Be sure to wear rubber gloves so that your hands do not come into direct contact with the
solution. Place the paper towels in a polythene bag, tie the bag and then double bag it by placing
in yet another bag before putting it in the bin.
 Spray the area where the lye solution was spilled with vinegar as the acidic content helps to
neutralize the alkaline in the lye. Leave for five minutes then wash the area with warm soapy
water until you are sure there is no lye residue remaining.
Make sure you have all the materials and equipment assembled, and ready to go, before beginning the
soap-making process.
When you are finished making your soap, be sure to clean your materials and work area thoroughly.

Materials and Equipment


The equipment must be made from plastic or stainless steel. The following table shows equipment
required for production of each type of soap or detergent.
Do not use any equipment made of copper, aluminum, cast iron, or zinc – the lye mixture will react
with them.
 Stainless steel mixing tanks
 Plastic pitchers, for lye
 Plastic jugs
 Large heat-resistant container, to mix the lye and water. This container should be clearly labeled
and utilized only when making soap.
 Miscellaneous bowls
 Thermometers
 Soap molds
 Digital weighing scale
Digital weighing scale
Measurement tips
Digital scale: it is essential for accurate measuring of your ingredients. Never guess the weight as the
recipe can go wrong and the soap can be potentially dangerous if the measurements are not precise.
Whatever formulation use make sure that you measure the raw materials in correct proportions, and add
them at the proper times.
Use weight measurements: - it is generally best to weigh using a weighing scale, instead of measuring
them with measuring spoons or cups, because different materials have different densities, and volume
measurements can be inaccurate.
Molds
Once the soap paste is produced, it will need to be poured into your chosen molds. Some molds may
require lining to make it easier to remove the finished soap, in which case you may need pegs or tape to
hold the liner in place.
The mold may be large and in such cases, the soap will need to be cut into smaller bars or may use
individual molds.
The mold to be use can be a purpose-made soap or a household item, it may allow flexibility in shapes
and sizes of the soap.
There are a range of soap molds available in the market but before you spend your money, think about
what size and shape of soap bar you wish to make and look the possibilities to use household items.
Lining the mold will make easy to remove the soap but, depending on the type of mold liner you use, it
may not produce soap with super-smooth sides. Molds can be lined with parchment paper, greaseproof
(baking) paper, freezer paper, waxed paper, cling film (also known as saran or plastic wrap) or
polythene.
Production method
We got an idea on raw materials and what molds we are going to use, then now we need to discover the
soap production method. There are two major methods for the production of bars of soap and there are
advantages and disadvantages to each.
1. Cold process
Although this is called ‘cold’ process, there may be some requirement for heat. The heat is needed to
melt any solid fats, such as shea butter, palm oil and beeswax, before they can be combined with the
sodium hydroxide and water solution (lye). The lye solution itself will be hot, since it is exothermic and
heats spontaneously.
Whilst this might be a quick method of making soap, the soap then needs to rest for up to four weeks
before it can be used. Although safe to use as early as two weeks, it will be on the soft side and more
prone to going squishy when used.
Cold process method, is favored most commonly by those who make soap by hand. It takes longer time
than other methods, but it allow a complete control over the quality of the ingredients that go into your
soap, and it is easier for beginners than the warm- or hot-process methods.
The cold-process method is so named because after the lye, water and fat are mixed, no additional heat
is added to the batter.
2. Hot process
The hot process soap making method requires heating the cold process soap mixture in a pan over heat
until the soap is cooked. This is more time consuming but the soap is ready to use as soon as it has
hardened up (usually two or three days after the date of manufacture).

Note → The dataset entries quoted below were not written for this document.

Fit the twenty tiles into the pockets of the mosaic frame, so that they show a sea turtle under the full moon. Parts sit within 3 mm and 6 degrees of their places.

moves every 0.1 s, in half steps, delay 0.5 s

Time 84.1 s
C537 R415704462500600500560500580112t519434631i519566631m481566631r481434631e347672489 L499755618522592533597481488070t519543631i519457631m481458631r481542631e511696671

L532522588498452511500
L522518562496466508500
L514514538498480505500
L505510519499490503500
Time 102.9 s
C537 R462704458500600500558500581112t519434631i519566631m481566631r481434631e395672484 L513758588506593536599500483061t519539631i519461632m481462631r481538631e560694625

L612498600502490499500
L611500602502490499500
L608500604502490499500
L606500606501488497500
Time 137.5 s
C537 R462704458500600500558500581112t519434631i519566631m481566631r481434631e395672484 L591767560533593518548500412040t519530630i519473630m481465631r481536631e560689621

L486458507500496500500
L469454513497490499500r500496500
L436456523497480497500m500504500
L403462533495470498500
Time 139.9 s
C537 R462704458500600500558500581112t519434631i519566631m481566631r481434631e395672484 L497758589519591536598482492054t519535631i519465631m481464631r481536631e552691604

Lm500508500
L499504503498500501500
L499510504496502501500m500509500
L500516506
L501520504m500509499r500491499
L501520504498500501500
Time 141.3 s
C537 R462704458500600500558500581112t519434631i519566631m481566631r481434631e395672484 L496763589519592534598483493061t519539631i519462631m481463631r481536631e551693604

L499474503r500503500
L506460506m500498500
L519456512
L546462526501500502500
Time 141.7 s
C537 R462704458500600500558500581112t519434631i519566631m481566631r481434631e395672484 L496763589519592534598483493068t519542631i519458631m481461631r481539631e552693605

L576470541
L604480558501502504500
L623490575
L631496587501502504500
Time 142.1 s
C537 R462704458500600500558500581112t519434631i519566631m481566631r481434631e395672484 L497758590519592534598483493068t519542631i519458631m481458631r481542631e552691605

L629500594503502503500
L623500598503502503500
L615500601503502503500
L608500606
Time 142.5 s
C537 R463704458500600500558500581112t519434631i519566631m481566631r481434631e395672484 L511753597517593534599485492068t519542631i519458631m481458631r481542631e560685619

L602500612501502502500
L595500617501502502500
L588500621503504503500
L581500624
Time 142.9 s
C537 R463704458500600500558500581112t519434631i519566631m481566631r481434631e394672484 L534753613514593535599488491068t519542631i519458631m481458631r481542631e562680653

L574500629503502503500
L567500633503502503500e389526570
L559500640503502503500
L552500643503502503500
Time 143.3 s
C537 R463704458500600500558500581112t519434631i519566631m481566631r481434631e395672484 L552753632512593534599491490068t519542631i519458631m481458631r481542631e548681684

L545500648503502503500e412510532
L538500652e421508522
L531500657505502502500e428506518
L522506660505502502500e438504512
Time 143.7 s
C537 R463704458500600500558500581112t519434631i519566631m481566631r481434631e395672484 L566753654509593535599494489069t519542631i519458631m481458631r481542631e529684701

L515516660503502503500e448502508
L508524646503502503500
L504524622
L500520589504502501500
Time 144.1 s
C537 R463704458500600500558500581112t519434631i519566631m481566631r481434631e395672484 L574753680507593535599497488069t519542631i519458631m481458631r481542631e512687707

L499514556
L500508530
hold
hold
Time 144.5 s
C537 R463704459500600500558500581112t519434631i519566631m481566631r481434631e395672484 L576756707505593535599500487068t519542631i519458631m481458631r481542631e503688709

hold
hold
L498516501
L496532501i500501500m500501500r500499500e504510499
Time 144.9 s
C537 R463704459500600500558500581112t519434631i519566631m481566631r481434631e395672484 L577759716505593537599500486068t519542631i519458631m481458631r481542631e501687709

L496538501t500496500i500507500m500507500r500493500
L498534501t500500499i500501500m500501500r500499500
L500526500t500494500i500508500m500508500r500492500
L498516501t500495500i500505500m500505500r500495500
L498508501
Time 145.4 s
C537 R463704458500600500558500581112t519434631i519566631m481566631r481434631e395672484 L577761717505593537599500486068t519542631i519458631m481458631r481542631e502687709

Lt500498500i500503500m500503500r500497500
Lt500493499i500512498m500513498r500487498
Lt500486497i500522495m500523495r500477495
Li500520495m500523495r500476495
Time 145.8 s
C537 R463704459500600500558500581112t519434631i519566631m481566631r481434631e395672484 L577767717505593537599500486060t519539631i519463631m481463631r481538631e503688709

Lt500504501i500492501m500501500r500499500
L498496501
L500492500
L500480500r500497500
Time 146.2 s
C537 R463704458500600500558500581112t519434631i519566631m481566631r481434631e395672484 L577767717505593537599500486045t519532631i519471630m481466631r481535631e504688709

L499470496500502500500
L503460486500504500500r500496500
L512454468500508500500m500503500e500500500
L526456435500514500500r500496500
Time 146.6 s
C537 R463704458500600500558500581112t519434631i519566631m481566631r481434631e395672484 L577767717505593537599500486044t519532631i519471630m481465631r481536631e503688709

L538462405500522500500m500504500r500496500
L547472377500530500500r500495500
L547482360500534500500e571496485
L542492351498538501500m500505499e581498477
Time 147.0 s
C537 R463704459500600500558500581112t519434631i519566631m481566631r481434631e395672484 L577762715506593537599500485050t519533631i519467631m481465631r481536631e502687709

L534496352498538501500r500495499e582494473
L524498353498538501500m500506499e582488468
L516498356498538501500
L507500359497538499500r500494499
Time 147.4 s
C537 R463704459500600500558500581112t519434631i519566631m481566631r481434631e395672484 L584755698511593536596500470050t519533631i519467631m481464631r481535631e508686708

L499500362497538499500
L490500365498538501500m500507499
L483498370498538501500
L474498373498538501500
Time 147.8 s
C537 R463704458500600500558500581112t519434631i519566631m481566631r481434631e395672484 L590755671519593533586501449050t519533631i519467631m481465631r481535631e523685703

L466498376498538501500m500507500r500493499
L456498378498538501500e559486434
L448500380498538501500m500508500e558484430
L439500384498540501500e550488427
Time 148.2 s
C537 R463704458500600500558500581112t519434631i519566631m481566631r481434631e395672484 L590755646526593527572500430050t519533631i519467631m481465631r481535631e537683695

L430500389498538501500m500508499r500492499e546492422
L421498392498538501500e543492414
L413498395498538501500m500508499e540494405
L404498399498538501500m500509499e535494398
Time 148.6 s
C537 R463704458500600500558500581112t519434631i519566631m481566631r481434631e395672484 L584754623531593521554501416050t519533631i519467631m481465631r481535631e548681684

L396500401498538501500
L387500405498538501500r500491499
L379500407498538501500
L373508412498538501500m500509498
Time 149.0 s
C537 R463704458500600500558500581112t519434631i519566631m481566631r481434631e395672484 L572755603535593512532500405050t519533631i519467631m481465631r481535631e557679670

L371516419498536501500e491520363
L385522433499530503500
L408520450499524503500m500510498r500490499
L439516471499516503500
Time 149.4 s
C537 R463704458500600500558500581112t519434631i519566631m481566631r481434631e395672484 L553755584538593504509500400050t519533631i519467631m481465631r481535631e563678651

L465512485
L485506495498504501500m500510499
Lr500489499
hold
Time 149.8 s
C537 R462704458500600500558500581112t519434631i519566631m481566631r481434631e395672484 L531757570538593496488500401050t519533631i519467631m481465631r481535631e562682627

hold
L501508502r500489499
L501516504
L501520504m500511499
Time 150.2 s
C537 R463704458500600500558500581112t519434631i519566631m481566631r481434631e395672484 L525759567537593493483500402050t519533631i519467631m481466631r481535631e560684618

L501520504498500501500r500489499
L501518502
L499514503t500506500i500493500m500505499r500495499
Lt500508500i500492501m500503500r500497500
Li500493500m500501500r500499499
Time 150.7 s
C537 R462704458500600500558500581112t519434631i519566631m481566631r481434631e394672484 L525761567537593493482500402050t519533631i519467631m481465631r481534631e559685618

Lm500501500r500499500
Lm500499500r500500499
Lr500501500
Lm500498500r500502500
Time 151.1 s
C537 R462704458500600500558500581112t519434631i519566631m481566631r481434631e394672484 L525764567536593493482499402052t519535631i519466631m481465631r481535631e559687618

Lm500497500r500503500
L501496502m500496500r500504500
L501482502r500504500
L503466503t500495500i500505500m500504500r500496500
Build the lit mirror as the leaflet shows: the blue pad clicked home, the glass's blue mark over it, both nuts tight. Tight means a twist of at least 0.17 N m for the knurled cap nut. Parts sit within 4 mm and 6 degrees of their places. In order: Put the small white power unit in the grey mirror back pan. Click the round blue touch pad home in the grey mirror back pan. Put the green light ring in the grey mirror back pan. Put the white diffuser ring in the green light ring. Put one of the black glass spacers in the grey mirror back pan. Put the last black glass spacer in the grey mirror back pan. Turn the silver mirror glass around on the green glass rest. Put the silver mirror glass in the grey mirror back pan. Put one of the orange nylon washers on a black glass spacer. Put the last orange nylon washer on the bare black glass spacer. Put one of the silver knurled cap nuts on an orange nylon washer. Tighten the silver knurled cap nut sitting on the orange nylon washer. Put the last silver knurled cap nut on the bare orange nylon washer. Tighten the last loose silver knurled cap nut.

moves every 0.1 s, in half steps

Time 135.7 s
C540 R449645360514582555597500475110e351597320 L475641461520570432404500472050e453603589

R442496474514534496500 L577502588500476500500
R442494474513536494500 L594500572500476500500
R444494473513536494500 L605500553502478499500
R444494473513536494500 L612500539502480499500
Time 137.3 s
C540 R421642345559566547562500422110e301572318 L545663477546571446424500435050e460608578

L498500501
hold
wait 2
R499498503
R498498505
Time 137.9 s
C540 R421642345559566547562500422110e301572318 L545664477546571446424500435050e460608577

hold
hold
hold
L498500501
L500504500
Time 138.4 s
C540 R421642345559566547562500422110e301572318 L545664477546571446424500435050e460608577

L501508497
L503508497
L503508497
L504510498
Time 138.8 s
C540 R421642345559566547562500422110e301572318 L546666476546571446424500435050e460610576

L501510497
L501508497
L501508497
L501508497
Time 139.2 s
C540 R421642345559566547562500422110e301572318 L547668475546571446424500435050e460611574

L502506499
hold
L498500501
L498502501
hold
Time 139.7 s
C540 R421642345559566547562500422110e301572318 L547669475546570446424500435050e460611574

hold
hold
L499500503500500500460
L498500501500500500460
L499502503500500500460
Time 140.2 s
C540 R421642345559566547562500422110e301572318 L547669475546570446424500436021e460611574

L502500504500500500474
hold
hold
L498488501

Production of soap using the cold process method


The steps to follow for the production of bar soap using cold process is outlined below

Step 1
Get all your equipment, ingredients, safety wear ready. Line your mold if necessary and place to one
side.

Step 2
Lye Mixture Preparation
Weigh out the water required for the lye solution and place to one side whilst you weigh your NaOH
Weigh NaOH, making sure that you adhere to all the safety instructions given about handling NaOH
Carefully tip the sodium hydroxide into the water and stir until it completely dissolved.

Step 3
Prepare the fat
Weigh the oils, butters and waxes and transfer to a pan. Place on the heat until all melted.

Step 4
Mix the lye with the oil
Wearing your safety goggles and gloves and paying careful attention to the safe handling of the lye,
pour a very small amount of lye into the melted oils.

Step 5
Mixing
Process conditions
Step 1: Get all your equipment, ingredients, and safety wear ready. Line your mold if necessary and
place to one side.
 Don protective equipment
For making soap, it is a good idea to wear a long-sleeved shirt, long pants, goggles, an apron, shoes,
and gloves. Lye will irritate and burn skin and the oils will ruin clothing and make your skin feel
greasy; also, if you are using additives, certain essential oils can irritate your skin in large quantities.
 Prepare molds
Determine which molds you want to use; almost anything can be utilized as a mold, and the soap you
make can look as plain or as decorated as the mold you use.
Candy or gelatin molds will make intricately designed soaps, but even a cardboard tube or PVC pipe
will suffice (the soap can be removed in a cylinder and sliced into bars). Cardboard milk and juice
containers are great for making plain, square soap, because they are coated with wax, and the solidified
soap can be easily removed. If you want to use an untreated cardboard or wooden box, the soap can be
cut into squares when it is removed. Line the mold with wax paper, so that the soap can be easily
removed after it has set. (If you are using a non-porous material, such as glass or plastic, you may be
able to simply grease the mold with cooking spray, and avoid the lining procedure, if you like.) Make
sure that you have enough molds prepared to accommodate all of the soap mix – you do not want to be
scavenging for more molds while the soap is beginning to set in the kettle.
Step 2: Lye mixture preparation
Raw materials measurement
Water:
 Weigh the cold water using a jug, which is big enough to hold at least twice the amount of water
needed, placed on the digital scale
 Place the jug to one side-to remove accidental contact with the hydroxide.
 Do not forget to make “zero” the scale – measure the container’s weight first, and then set that
weight as zero.
Sodium hydroxide:
Weigh NaOH, making sure that you adhere to all the safety instructions given about handling NaOH
In the cold-process method, measurements must be exact in order to ensure full neutralization of the lye
and fats. This step is vitally important. Incorrect measurements will result in excess lye, which can
cause burning and irritation of the skin, or excess fats, which will leave skin feeling greasy. Often, soap
makers will use a formulation that allows for some excess fat, but that depends on the preferences of
the soap-maker, and the type of skin for which the soap is intended.
Weigh the hydroxide(s) into a clean, dry bowl. The bowl can be made of glass or plastic (See the
calculation to determine the amount of the hydroxide needed)
Lye mixture
Before you make up the lye solution re-read the safety precautions and handling advice on the side of
the container.
 Ensure you are wearing the correct protective clothing, such as safety glasses, gloves, an apron
and a protective mask (optional).
Carefully tip the sodium hydroxide into the water and stir until it completely dissolved.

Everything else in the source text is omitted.